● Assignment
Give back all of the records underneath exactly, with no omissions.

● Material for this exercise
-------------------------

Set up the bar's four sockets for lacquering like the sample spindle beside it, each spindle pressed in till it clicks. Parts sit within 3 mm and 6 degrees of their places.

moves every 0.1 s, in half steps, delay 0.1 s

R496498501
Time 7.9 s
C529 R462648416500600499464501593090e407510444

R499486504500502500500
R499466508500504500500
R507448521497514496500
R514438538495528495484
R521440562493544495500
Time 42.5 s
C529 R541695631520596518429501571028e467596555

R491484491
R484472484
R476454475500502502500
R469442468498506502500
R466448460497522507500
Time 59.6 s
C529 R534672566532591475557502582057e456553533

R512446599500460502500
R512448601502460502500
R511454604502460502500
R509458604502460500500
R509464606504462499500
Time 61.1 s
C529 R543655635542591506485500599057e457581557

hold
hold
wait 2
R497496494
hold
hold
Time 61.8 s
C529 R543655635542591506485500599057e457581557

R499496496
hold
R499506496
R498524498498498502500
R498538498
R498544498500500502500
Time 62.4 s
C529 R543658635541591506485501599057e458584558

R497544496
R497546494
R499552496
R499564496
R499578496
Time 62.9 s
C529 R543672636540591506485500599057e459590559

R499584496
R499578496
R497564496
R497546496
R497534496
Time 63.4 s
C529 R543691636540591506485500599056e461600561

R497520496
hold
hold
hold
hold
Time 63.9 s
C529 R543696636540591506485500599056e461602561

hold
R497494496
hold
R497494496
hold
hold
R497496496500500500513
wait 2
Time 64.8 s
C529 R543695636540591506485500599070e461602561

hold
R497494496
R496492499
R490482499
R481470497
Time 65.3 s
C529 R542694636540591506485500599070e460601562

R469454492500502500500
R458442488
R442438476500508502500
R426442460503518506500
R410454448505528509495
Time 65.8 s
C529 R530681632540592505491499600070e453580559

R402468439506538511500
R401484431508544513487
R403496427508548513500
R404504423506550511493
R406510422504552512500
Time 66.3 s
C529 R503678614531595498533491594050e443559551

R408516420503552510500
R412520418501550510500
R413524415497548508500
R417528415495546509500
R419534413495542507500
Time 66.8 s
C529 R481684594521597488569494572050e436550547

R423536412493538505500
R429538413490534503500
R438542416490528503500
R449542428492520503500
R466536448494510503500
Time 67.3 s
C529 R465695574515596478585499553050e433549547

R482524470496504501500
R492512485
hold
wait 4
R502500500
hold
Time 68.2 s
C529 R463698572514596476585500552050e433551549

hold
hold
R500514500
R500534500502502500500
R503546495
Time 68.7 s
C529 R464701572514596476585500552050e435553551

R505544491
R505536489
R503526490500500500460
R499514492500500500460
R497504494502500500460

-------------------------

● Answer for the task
Set up the bar's four sockets for lacquering like the sample spindle beside it, each spindle pressed in till it clicks. Parts sit within 3 mm and 6 degrees of their places.

moves every 0.1 s, in half steps, delay 0.1 s

R496498501
Time 7.9 s
C529 R462648416500600499464501593090e407510444

R499486504500502500500
R499466508500504500500
R507448521497514496500
R514438538495528495484
R521440562493544495500
Time 42.5 s
C529 R541695631520596518429501571028e467596555

R491484491
R484472484
R476454475500502502500
R469442468498506502500
R466448460497522507500
Time 59.6 s
C529 R534672566532591475557502582057e456553533

R512446599500460502500
R512448601502460502500
R511454604502460502500
R509458604502460500500
R509464606504462499500
Time 61.1 s
C529 R543655635542591506485500599057e457581557

hold
hold
wait 2
R497496494
hold
hold
Time 61.8 s
C529 R543655635542591506485500599057e457581557

R499496496
hold
R499506496
R498524498498498502500
R498538498
R498544498500500502500
Time 62.4 s
C529 R543658635541591506485501599057e458584558

R497544496
R497546494
R499552496
R499564496
R499578496
Time 62.9 s
C529 R543672636540591506485500599057e459590559

R499584496
R499578496
R497564496
R497546496
R497534496
Time 63.4 s
C529 R543691636540591506485500599056e461600561

R497520496
hold
hold
hold
hold
Time 63.9 s
C529 R543696636540591506485500599056e461602561

hold
R497494496
hold
R497494496
hold
hold
R497496496500500500513
wait 2
Time 64.8 s
C529 R543695636540591506485500599070e461602561

hold
R497494496
R496492499
R490482499
R481470497
Time 65.3 s
C529 R542694636540591506485500599070e460601562

R469454492500502500500
R458442488
R442438476500508502500
R426442460503518506500
R410454448505528509495
Time 65.8 s
C529 R530681632540592505491499600070e453580559

R402468439506538511500
R401484431508544513487
R403496427508548513500
R404504423506550511493
R406510422504552512500
Time 66.3 s
C529 R503678614531595498533491594050e443559551

R408516420503552510500
R412520418501550510500
R413524415497548508500
R417528415495546509500
R419534413495542507500
Time 66.8 s
C529 R481684594521597488569494572050e436550547

R423536412493538505500
R429538413490534503500
R438542416490528503500
R449542428492520503500
R466536448494510503500
Time 67.3 s
C529 R465695574515596478585499553050e433549547

R482524470496504501500
R492512485
hold
wait 4
R502500500
hold
Time 68.2 s
C529 R463698572514596476585500552050e433551549

hold
hold
R500514500
R500534500502502500500
R503546495
Time 68.7 s
C529 R464701572514596476585500552050e435553551

R505544491
R505536489
R503526490500500500460
R499514492500500500460
R497504494502500500460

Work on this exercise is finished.